Search For Topics/Content
Help Me, Help You...
This form does not yet contain any fields.

    Misc. Stats Topics Discussion > Standardization of Scales and Comparing Means

    Hi, I have a question. If I have a measure of bullying and use SPSS to make 3 new sub-scales with each sub-scale has X number of item (questions) in each category, like this:

    Scale A (5 items) - ( each question scored on a 5 point likert scale )
    Scale B (3 items)
    Scale C (7 items)

    ...if I compute the average of verbal and get (M=14.92; SD=5.95)...this is telling me that in my sample of 51 people verbal abuse was reported to be the highest type of bullying...

    My question is, is there a way to make these mean scores easier to interpret like converting to percentage? Should I divide the 14.92 by 5, where 5 is the number of points on the Likert scale so I have the average of each question and if so, how do i work out the SD?

    November 9, 2010 | Unregistered CommenterAnonymous

    Greetings and thank-you for your message!

    I'll be happy to help, if I am able. There are a few ways that you can compute descriptive statistics for your subscales that will make them comparable to each other (I assume that is what you mean by interpretable, but let me know if that assumptions is incorrect).

    1) You can indeed create a mean score per item, instead of using a sum score across the items.
    • to accomplish this you would simply use the "compute MEAN" function in SPSS (go to do data, compute, and find the "mean" function in the box on the lower right side of the dialogue box). Alternatively, you could use a syntax, such as this:

    COMPUTE VERBALTOT=MEAN(item1, item2, item3, item4, item 5).
    EXECUTE.

    **WITH THE "item#" VARIABLES OBVIOUSLY BEING REPLACED BY YOUR ITEM VARIABLE NAMES.

    2) The other option would be to use SPSS to create standardized scores (or z-scores). To do this, you would simply go to "Analyze"-> descriptives->(move over the items of the scale into the box on the right)-> check the "save standardized values as variables" box-> and click "OK". New variables should be created that are z-scores for your variables (scores for your variables that are on a common scale). Alternatively, you could use the following syntax:

    DESCRIPTIVES VARIABLES=scaleA scaleB scaleC
    /SAVE
    /STATISTICS=MEAN STDDEV MIN MAX.

    ***WITH THE "scale#" variables replaced by your scale variable names.

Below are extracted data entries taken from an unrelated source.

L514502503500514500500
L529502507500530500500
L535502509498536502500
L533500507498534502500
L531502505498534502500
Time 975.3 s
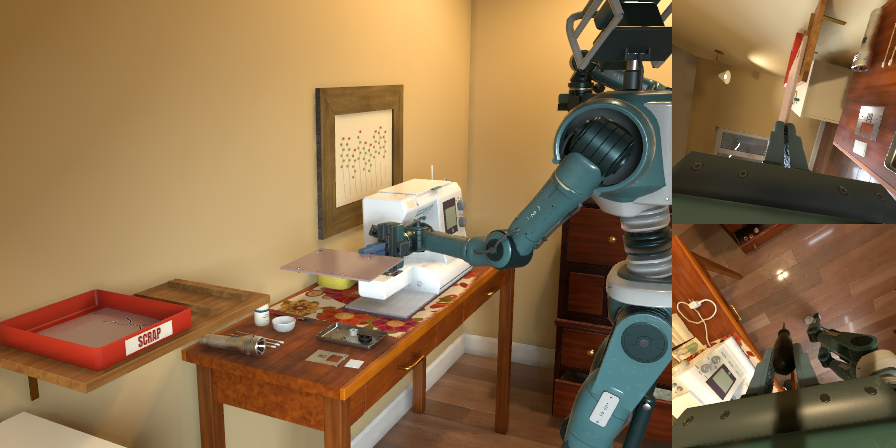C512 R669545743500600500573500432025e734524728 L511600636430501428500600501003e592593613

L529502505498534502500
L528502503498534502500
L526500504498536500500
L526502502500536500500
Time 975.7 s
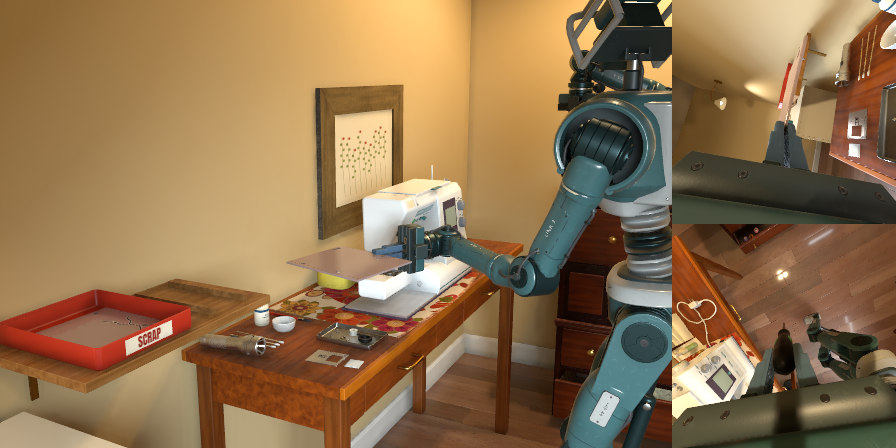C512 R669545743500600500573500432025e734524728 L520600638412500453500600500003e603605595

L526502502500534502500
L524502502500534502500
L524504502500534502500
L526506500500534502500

    November 9, 2010 | Registered CommenterJeremy Taylor

    Sir thanks for the reply, ( about to try it).

    All the best.

    November 9, 2010 | Unregistered CommenterAnonymous

    You're welcome! Good Luck!

    January 8, 2011 | Registered CommenterJeremy Taylor

    Hi.. I am having a similar problem and I am crying already :( I trying to put a scale together (a 5 point likert scale), but the responses distribution is skewed with all participants agreeing with the most positive trait so I am having to collapse the categories in to a 3 point Likert scale (agree, neither agree nor diagree, disagree). My supervisor had once asked me to standardise the scores before scaling. I am wondering if I still have to use z scores if I am collapsing them down to 3 categories.

    your advise/help is very appreciated. Many thanks,

    Sim

    December 13, 2012 | Unregistered Commentersimna

    standardizing scores won't give you more variability in your responses, so if you needed to collapse before standardization (because there was little variability), then the same will likely be true if you use z-scores.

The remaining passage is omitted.